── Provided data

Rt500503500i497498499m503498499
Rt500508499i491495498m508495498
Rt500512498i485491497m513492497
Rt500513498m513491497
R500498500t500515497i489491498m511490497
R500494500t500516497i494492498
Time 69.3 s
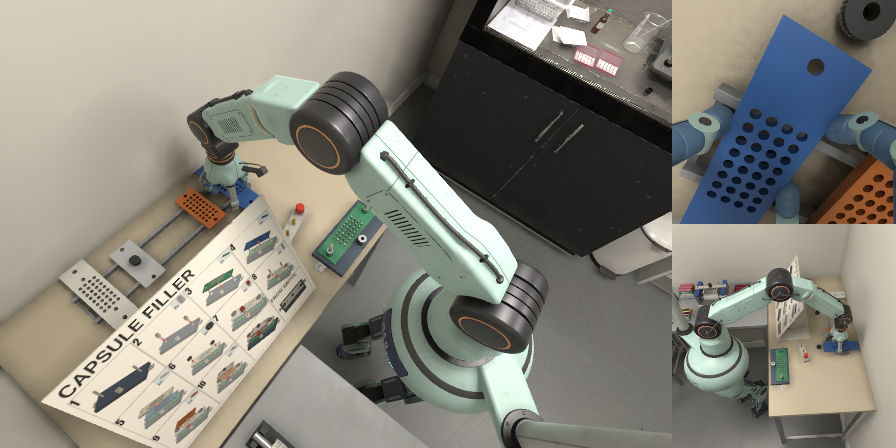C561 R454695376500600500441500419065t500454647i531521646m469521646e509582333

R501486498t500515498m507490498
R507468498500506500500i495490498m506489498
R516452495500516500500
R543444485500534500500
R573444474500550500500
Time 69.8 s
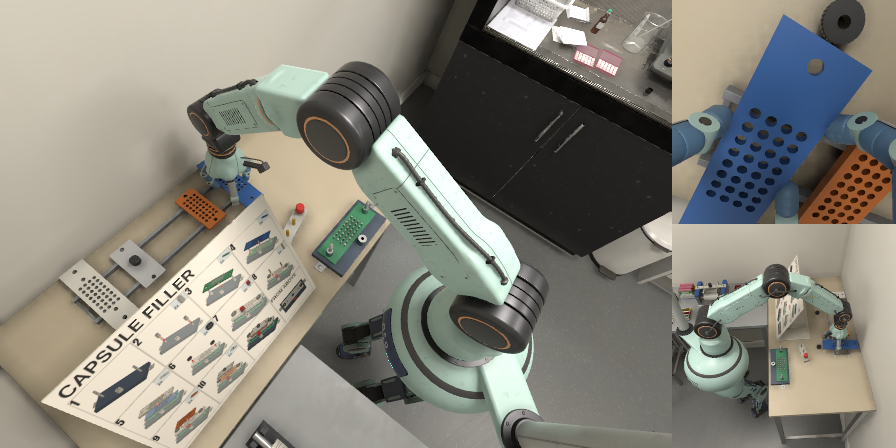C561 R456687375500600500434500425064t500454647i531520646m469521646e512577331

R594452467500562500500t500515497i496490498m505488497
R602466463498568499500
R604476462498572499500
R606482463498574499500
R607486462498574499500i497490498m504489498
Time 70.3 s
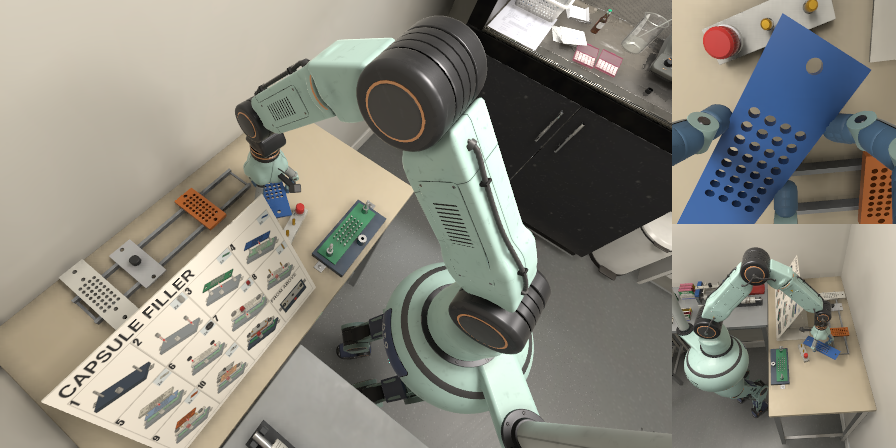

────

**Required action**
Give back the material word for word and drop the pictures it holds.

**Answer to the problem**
Rt500503500i497498499m503498499
Rt500508499i491495498m508495498
Rt500512498i485491497m513492497
Rt500513498m513491497
R500498500t500515497i489491498m511490497
R500494500t500516497i494492498
Time 69.3 s
C561 R454695376500600500441500419065t500454647i531521646m469521646e509582333

R501486498t500515498m507490498
R507468498500506500500i495490498m506489498
R516452495500516500500
R543444485500534500500
R573444474500550500500
Time 69.8 s
C561 R456687375500600500434500425064t500454647i531520646m469521646e512577331

R594452467500562500500t500515497i496490498m505488497
R602466463498568499500
R604476462498572499500
R606482463498574499500
R607486462498574499500i497490498m504489498
Time 70.3 s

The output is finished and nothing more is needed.